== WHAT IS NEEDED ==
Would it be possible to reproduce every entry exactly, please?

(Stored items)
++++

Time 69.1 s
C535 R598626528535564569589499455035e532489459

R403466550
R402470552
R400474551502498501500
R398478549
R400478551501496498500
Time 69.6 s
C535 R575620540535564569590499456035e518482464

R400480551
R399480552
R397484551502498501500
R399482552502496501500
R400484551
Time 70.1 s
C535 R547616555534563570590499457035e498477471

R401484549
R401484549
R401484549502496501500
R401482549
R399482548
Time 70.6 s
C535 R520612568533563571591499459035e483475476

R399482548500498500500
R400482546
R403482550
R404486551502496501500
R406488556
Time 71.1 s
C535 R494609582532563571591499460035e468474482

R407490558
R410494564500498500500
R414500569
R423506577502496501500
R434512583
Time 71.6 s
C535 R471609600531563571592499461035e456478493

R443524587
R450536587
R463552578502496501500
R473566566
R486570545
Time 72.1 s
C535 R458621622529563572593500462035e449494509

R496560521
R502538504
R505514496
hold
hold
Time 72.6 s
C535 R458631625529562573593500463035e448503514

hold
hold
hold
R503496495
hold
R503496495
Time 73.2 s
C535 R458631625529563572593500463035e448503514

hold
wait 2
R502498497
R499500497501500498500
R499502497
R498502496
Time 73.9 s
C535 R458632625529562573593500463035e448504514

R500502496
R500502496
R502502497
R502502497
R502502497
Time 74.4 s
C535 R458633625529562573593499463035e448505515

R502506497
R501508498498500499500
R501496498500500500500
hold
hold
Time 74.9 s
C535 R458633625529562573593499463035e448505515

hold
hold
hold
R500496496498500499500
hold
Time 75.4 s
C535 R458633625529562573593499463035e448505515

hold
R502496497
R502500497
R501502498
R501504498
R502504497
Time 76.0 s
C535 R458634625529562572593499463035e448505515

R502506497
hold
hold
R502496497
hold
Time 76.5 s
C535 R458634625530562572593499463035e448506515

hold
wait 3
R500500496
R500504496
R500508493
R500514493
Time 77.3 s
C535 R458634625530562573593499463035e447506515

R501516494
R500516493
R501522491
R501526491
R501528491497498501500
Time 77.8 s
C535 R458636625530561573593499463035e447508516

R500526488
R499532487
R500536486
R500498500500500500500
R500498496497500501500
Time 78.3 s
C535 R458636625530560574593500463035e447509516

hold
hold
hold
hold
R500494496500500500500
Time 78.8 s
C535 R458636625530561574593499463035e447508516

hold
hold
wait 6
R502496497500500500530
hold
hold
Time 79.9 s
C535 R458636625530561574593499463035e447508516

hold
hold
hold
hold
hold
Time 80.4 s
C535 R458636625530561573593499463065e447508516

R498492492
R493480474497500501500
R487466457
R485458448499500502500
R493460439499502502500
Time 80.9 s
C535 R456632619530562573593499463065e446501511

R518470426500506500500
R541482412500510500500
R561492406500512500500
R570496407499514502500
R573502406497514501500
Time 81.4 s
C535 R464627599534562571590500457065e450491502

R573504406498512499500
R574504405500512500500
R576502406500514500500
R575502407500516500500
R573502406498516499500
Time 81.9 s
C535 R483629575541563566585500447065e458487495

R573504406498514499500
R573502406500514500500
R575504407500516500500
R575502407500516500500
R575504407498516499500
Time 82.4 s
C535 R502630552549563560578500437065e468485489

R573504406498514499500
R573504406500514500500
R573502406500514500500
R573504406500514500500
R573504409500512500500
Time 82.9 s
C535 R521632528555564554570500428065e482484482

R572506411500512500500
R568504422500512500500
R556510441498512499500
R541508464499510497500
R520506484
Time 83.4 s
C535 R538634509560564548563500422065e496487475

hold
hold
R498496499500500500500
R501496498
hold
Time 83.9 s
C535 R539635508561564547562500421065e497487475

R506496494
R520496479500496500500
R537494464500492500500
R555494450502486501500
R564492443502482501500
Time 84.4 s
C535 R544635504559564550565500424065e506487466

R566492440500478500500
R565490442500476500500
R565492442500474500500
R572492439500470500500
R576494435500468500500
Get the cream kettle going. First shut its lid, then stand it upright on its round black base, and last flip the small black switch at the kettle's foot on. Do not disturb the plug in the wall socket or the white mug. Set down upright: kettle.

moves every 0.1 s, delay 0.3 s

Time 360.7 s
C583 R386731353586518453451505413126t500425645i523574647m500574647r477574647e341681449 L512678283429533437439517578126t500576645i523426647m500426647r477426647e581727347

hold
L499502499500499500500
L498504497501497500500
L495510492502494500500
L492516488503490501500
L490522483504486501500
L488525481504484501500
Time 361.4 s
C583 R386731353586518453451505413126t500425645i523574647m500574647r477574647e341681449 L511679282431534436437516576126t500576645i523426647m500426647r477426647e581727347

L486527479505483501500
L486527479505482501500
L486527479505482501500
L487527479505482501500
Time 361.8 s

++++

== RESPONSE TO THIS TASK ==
Time 69.1 s
C535 R598626528535564569589499455035e532489459

R403466550
R402470552
R400474551502498501500
R398478549
R400478551501496498500
Time 69.6 s
C535 R575620540535564569590499456035e518482464

R400480551
R399480552
R397484551502498501500
R399482552502496501500
R400484551
Time 70.1 s
C535 R547616555534563570590499457035e498477471

R401484549
R401484549
R401484549502496501500
R401482549
R399482548
Time 70.6 s
C535 R520612568533563571591499459035e483475476

R399482548500498500500
R400482546
R403482550
R404486551502496501500
R406488556
Time 71.1 s
C535 R494609582532563571591499460035e468474482

R407490558
R410494564500498500500
R414500569
R423506577502496501500
R434512583
Time 71.6 s
C535 R471609600531563571592499461035e456478493

R443524587
R450536587
R463552578502496501500
R473566566
R486570545
Time 72.1 s
C535 R458621622529563572593500462035e449494509

R496560521
R502538504
R505514496
hold
hold
Time 72.6 s
C535 R458631625529562573593500463035e448503514

hold
hold
hold
R503496495
hold
R503496495
Time 73.2 s
C535 R458631625529563572593500463035e448503514

hold
wait 2
R502498497
R499500497501500498500
R499502497
R498502496
Time 73.9 s
C535 R458632625529562573593500463035e448504514

R500502496
R500502496
R502502497
R502502497
R502502497
Time 74.4 s
C535 R458633625529562573593499463035e448505515

R502506497
R501508498498500499500
R501496498500500500500
hold
hold
Time 74.9 s
C535 R458633625529562573593499463035e448505515

hold
hold
hold
R500496496498500499500
hold
Time 75.4 s
C535 R458633625529562573593499463035e448505515

hold
R502496497
R502500497
R501502498
R501504498
R502504497
Time 76.0 s
C535 R458634625529562572593499463035e448505515

R502506497
hold
hold
R502496497
hold
Time 76.5 s
C535 R458634625530562572593499463035e448506515

hold
wait 3
R500500496
R500504496
R500508493
R500514493
Time 77.3 s
C535 R458634625530562573593499463035e447506515

R501516494
R500516493
R501522491
R501526491
R501528491497498501500
Time 77.8 s
C535 R458636625530561573593499463035e447508516

R500526488
R499532487
R500536486
R500498500500500500500
R500498496497500501500
Time 78.3 s
C535 R458636625530560574593500463035e447509516

hold
hold
hold
hold
R500494496500500500500
Time 78.8 s
C535 R458636625530561574593499463035e447508516

hold
hold
wait 6
R502496497500500500530
hold
hold
Time 79.9 s
C535 R458636625530561574593499463035e447508516

hold
hold
hold
hold
hold
Time 80.4 s
C535 R458636625530561573593499463065e447508516

R498492492
R493480474497500501500
R487466457
R485458448499500502500
R493460439499502502500
Time 80.9 s
C535 R456632619530562573593499463065e446501511

R518470426500506500500
R541482412500510500500
R561492406500512500500
R570496407499514502500
R573502406497514501500
Time 81.4 s
C535 R464627599534562571590500457065e450491502

R573504406498512499500
R574504405500512500500
R576502406500514500500
R575502407500516500500
R573502406498516499500
Time 81.9 s
C535 R483629575541563566585500447065e458487495

R573504406498514499500
R573502406500514500500
R575504407500516500500
R575502407500516500500
R575504407498516499500
Time 82.4 s
C535 R502630552549563560578500437065e468485489

R573504406498514499500
R573504406500514500500
R573502406500514500500
R573504406500514500500
R573504409500512500500
Time 82.9 s
C535 R521632528555564554570500428065e482484482

R572506411500512500500
R568504422500512500500
R556510441498512499500
R541508464499510497500
R520506484
Time 83.4 s
C535 R538634509560564548563500422065e496487475

hold
hold
R498496499500500500500
R501496498
hold
Time 83.9 s
C535 R539635508561564547562500421065e497487475

R506496494
R520496479500496500500
R537494464500492500500
R555494450502486501500
R564492443502482501500
Time 84.4 s
C535 R544635504559564550565500424065e506487466

R566492440500478500500
R565490442500476500500
R565492442500474500500
R572492439500470500500
R576494435500468500500
Get the cream kettle going. First shut its lid, then stand it upright on its round black base, and last flip the small black switch at the kettle's foot on. Do not disturb the plug in the wall socket or the white mug. Set down upright: kettle.

moves every 0.1 s, delay 0.3 s

Time 360.7 s
C583 R386731353586518453451505413126t500425645i523574647m500574647r477574647e341681449 L512678283429533437439517578126t500576645i523426647m500426647r477426647e581727347

hold
L499502499500499500500
L498504497501497500500
L495510492502494500500
L492516488503490501500
L490522483504486501500
L488525481504484501500
Time 361.4 s
C583 R386731353586518453451505413126t500425645i523574647m500574647r477574647e341681449 L511679282431534436437516576126t500576645i523426647m500426647r477426647e581727347

L486527479505483501500
L486527479505482501500
L486527479505482501500
L487527479505482501500
Time 361.8 s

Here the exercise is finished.